Wednesday, February 7, 2007

"English Forced" ordinance passes

Council adopts another ban aimed at internationals

Multilingual communications allowed only when federal law or health/safety/welfare require

Limits Metro government, or does nothing?

Legal challenges could cost taxpayers hundreds of thousands

Nashville's friendly, welcoming reputation in play

Non-governmental speech remains unregulated for now


Required by federal law, health, safety, or welfare?


The Tennessean and the City Paper report that the Metro Council passed the controversial language ban ordinance on third and final reading last night, requiring Metro communications to be in English except where federal law or health, safety, or the public welfare require. Its sponsor originally dubbed it "English Only," then "English First" after the exceptions were drafted. He also claimed that one of his reasons for the bill (among many) was to help speakers of other languages to learn English by forcing them to use it when interacting with government. It is unclear whether any immigrant-familiar organizations supported the ordinance, but supporters of the ordinance cited what they deemed to be overwhelming enthusiasm from the general public. A coalition of coalitions called NashvilleForAll, which includes the Hispanic Nashville Notebook, opposed the ordinance.

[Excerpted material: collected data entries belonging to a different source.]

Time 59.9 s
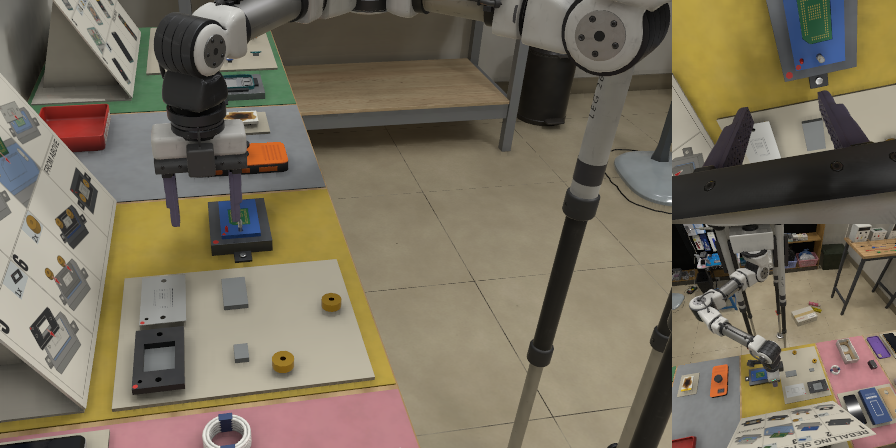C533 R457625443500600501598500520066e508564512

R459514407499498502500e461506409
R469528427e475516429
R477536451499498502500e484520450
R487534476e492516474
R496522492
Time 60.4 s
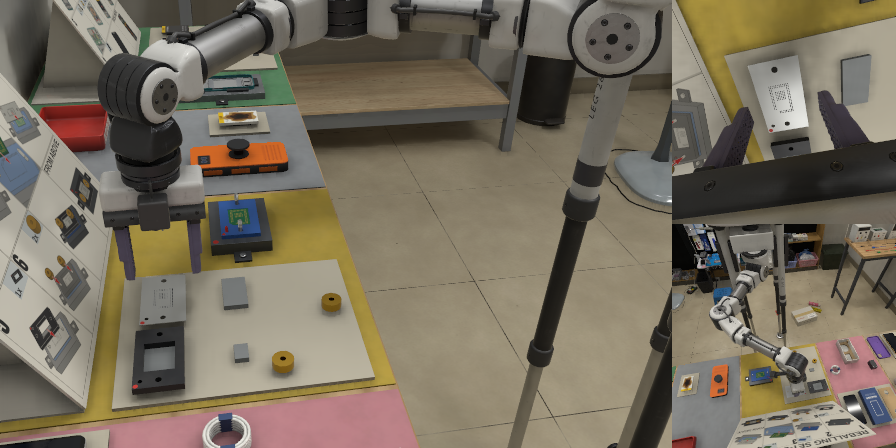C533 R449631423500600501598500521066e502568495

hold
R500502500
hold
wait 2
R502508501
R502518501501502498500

Gregg Ramos, one of the leaders of NashvilleForAll, told the Tennessean that the federal law/health/safety/welfare exception "probably swallows the rule," but that local government "department heads will probably be reluctant to do anything in a language other than English until there's a legal challenge."

Late yesterday, before passage, the Tennessean reported here that the Metro law department had evaluated the ordinance as a potential First Amendment target that could cost the city hundreds of thousands of dollars in legal fees and thousands of hours of city employee time.

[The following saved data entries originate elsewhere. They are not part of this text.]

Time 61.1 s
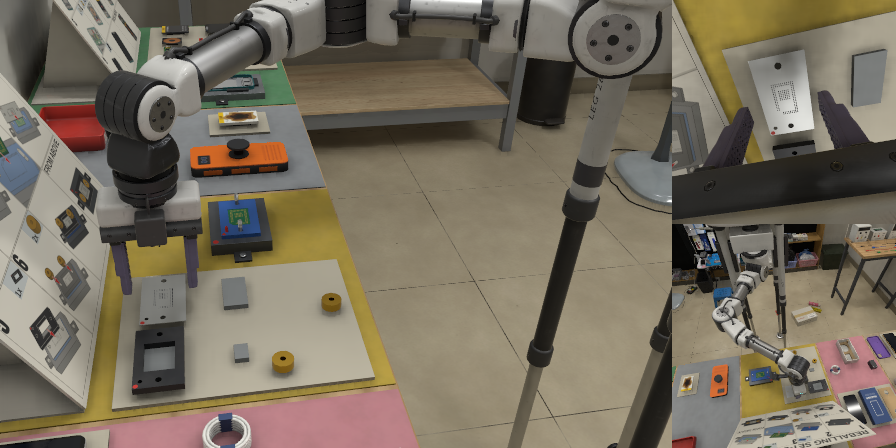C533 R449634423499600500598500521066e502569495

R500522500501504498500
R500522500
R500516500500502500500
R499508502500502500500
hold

As to whether the ordinance makes the city less welcome, both sides claimed a desire to maintain Nashville's reputation as one of the nation's friendliest cities. The city's welcomers (among whom are the Nashville Area Chamber of Commerce and the Convention & Visitors Bureau, who seek to attract permanent and occasional newcomers) can point to the Council's pro-English resolution in January that had favorable wording regarding speakers of other languages. (See NashvilleForAll). But if outsiders pay less attention to the January resolution and more attention to the Council's many recent bans aimed at internationals, of which the language ban is only the latest, our city's favorable reputation may be at risk.

The good news is that the ordinance does not purport to regulate the behavior of anyone other than local government departments and employees. Accordingly, WELCOME and BIENVENIDOS to the readers and residents of Hispanic Nashville. May you find on these pages countless examples of Nashvillians who respect you, value you, and humbly reach out to you in friendship - in any language.